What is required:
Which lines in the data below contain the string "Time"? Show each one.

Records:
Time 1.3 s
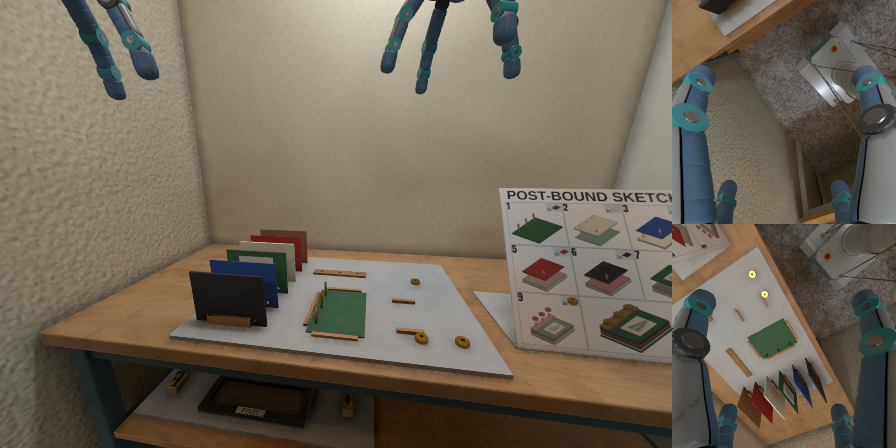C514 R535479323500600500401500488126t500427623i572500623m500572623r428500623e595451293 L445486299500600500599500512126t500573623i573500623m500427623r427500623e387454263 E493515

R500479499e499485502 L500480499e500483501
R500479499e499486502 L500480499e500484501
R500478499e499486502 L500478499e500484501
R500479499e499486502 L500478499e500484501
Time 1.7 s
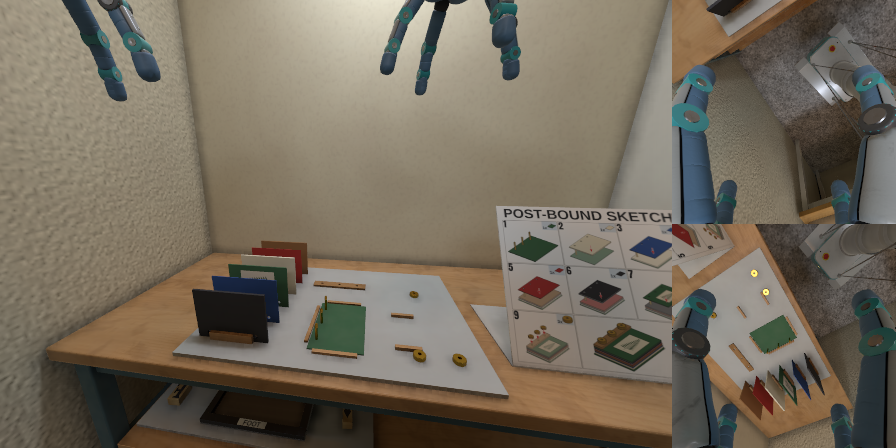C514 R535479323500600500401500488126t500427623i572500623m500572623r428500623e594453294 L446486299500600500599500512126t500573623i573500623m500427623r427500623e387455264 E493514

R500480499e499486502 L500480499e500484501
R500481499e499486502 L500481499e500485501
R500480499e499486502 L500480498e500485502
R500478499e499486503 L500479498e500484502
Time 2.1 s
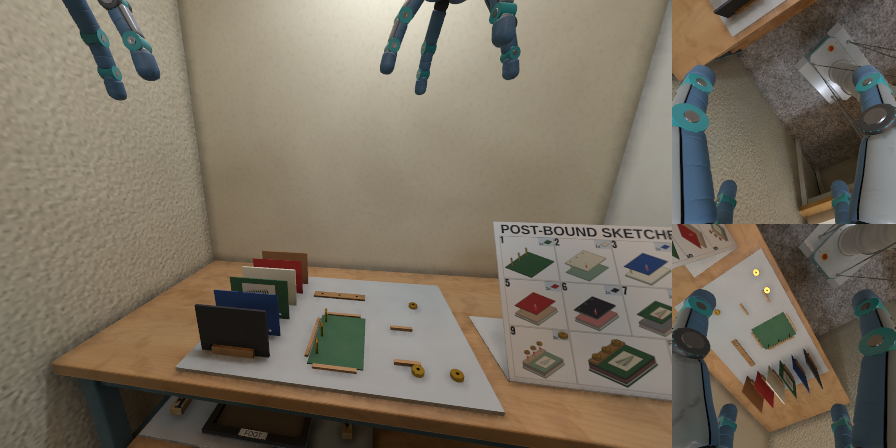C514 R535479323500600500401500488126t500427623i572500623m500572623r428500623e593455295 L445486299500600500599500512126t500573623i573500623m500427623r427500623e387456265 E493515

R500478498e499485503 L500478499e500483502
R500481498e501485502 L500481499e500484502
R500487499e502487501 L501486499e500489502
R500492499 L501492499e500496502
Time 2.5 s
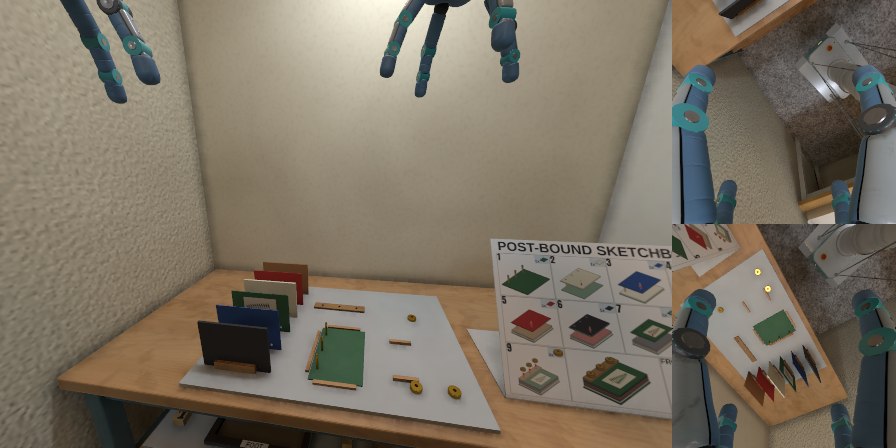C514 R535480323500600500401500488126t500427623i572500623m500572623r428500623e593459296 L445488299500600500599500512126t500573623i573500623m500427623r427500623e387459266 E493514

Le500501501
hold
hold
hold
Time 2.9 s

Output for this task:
Time 1.3 s
Time 1.7 s
Time 2.1 s
Time 2.5 s
Time 2.9 s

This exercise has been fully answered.